Cells4Life Group LLP
- Industry: Cord blood bank
- Founded: 2002
- Headquarters: Units 2-3 Oak House, Woodlands Office Park, Albert Drive, Burgess Hill, United Kingdom
- Number of locations: UK; Spain; Italy; Bulgaria; UAE;
- Area served: Global
- Key people: Wayne Matthew Channon (Chairman); Dr Jeffrey Drew (CSO);
- Brands: TotiCyte
- Services: Umbilical stem cell preservation and research
- Number of employees: 30 (2015)
- Website: cells4life.com

= Cells4Life =

Stem cell bank

Cells4Life is a private stem cell bank based in the United Kingdom. It procures, processes and stores human umbilical cord blood and tissue samples that may be used for stem cell treatments. Cells4Life is the largest provider of umbilical cord blood banking services in the UK, with over 50% of the UK market. Based in Burgess Hill, the company also provides umbilical stem cell storage and collection services in Spain, Italy, United Arab Emirates, Bulgaria, Pakistan and Kenya.

== History ==

Cells4Life was founded in 2002 by doctors and scientists to offer a stem cell storage and collection service in the United Kingdom.

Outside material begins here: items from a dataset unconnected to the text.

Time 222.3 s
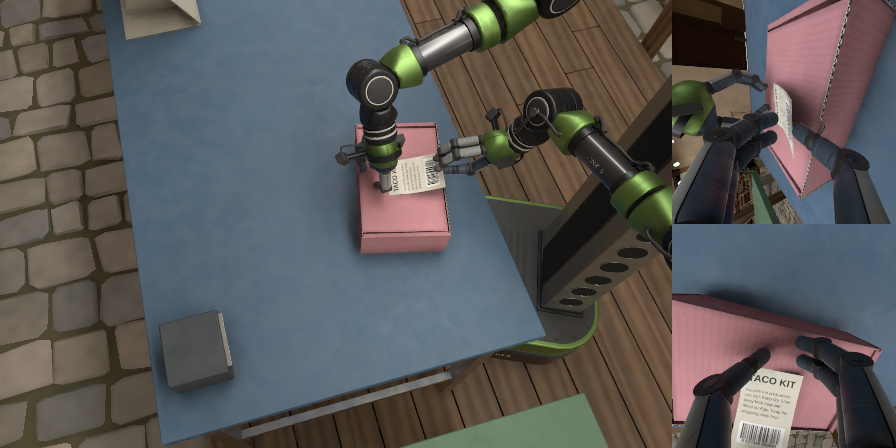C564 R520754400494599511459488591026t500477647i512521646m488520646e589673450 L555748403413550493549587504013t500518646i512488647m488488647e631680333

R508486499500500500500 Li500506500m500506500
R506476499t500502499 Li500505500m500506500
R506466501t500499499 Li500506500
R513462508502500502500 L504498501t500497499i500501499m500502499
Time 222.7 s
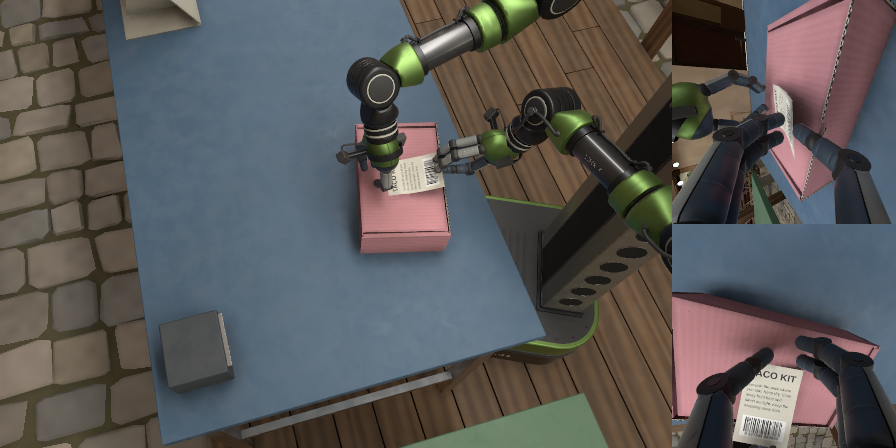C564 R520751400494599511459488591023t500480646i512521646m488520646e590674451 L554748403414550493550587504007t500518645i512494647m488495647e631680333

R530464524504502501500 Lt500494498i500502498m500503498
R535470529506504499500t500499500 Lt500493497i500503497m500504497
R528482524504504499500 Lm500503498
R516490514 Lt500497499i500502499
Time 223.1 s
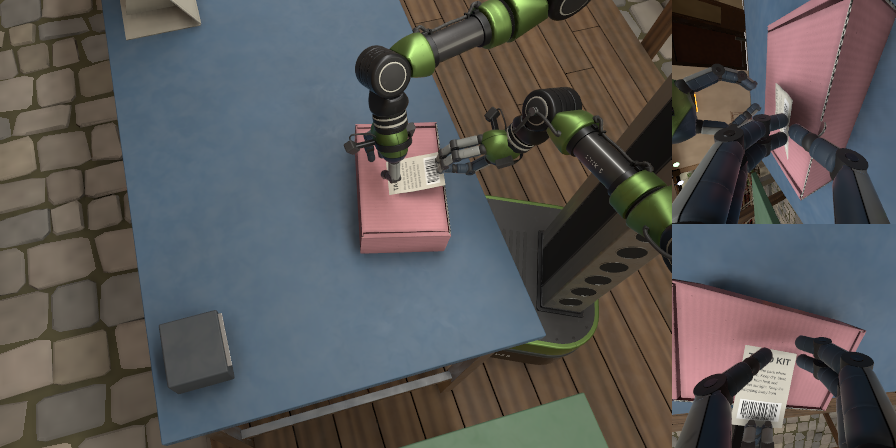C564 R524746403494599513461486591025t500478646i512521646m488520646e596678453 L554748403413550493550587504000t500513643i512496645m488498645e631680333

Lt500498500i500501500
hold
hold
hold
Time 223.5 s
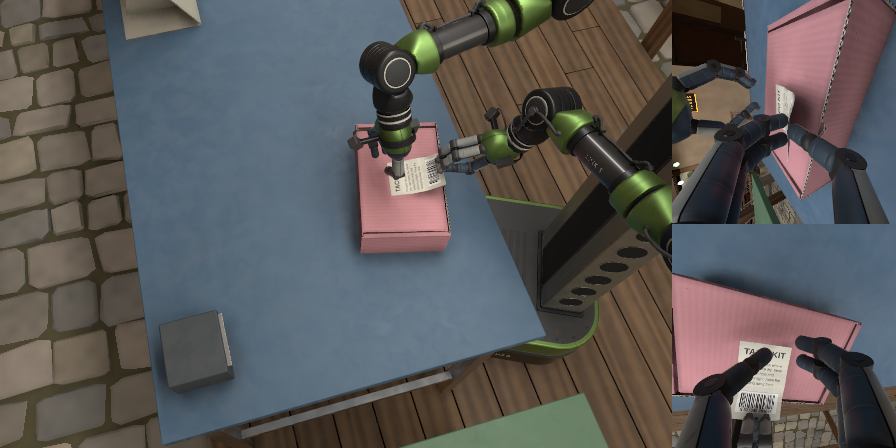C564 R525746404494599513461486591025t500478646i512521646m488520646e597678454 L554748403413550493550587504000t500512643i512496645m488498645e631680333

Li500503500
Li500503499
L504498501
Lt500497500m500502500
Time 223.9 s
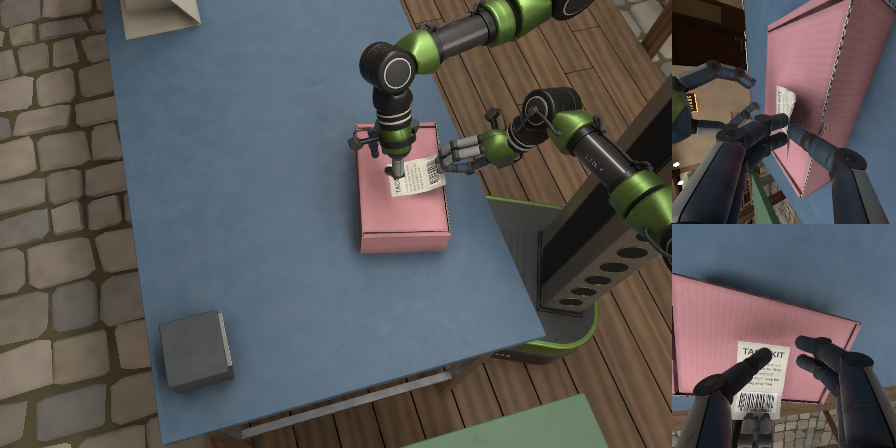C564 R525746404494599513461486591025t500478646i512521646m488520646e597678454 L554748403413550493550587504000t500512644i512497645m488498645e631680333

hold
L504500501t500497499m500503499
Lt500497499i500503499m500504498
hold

At the time, it was based in Falmer.

The firm was first licensed by Human Tissue Authority (HTA) in September 2006. It was licensed for the procurement, processing, testing, storage, distribution and import/export of human tissues and cells for human application, and storage of relevant material which has come from a human body for use for a scheduled purpose. By June 2015, the establishment was inspected by HTA on seven occasions. Cells4Life moved to its current premises in November 2010.

In 2014, Cells4Life became the first bank in the UK to provide cord tissue for patient therapy. It is the only UK private bank to have met the criteria for NetCord-FACT accreditation, which is held by most major public banks, including the NHS.

== Purpose and method ==

A child's umbilical cord blood and tissue is usually stored by parents when they believe their children might inherit a genetic disorder. Since stem cells can repair or replace almost any cell in the body, their storage may eliminate the need to search for a matching donor if the owner of the cells became ill. Stem cells could be used to treat over 80 illnesses and are currently being used on clinical trials for cerebral palsy, hearing loss, Alzheimer's disease, and more. There have been more than a million hematopoietic stem cell transplantations in the world as of December 2012.

Cells4Life advocates blood collection after the third stage of labour is complete. A phlebotomist, who was waiting in an adjacent room, drains the placenta and umbilical cord of the blood. To ensure that sample viability is maintained, the company uses a cool shipper for long distance shipments as the only cord blood bank providing such a service.

Once they are received into the company, samples (which must meet well-defined acceptance criteria) are processed in a dedicated clean area consisting of two biological safety cabinets within a soft wall clean room. For the processing and storage of samples, clients can choose between two services. For volume-reduced service, samples are additionally processed in a closed cell separation system designed to remove the plasma fraction. For the whole blood service, samples are stored without this processing step. In both cases, samples are held for long term, vapor-phase storage in dedicated liquid nitrogen tanks situated on-site and on licensed third party premises. Samples are stored across dual facilities for additional safety.

Cells4Life offers family and public banking. In family banking, families store their stem cells exclusively for the use of their child or a family member. The samples remain the family's responsibility and cannot be accessed by anyone else. In public banking, parents can donate their baby's cord blood to the public/community bank, to be used to save the life of someone requiring a stem cell transplant or in scientific research.

The firm has developed a technology, known as TotiCyte, which improves pre-freeze and post-thaw cell recovery, wasting fewer stem cells. By law, Cells4Life must keep records for 30 years after a client relationship ends.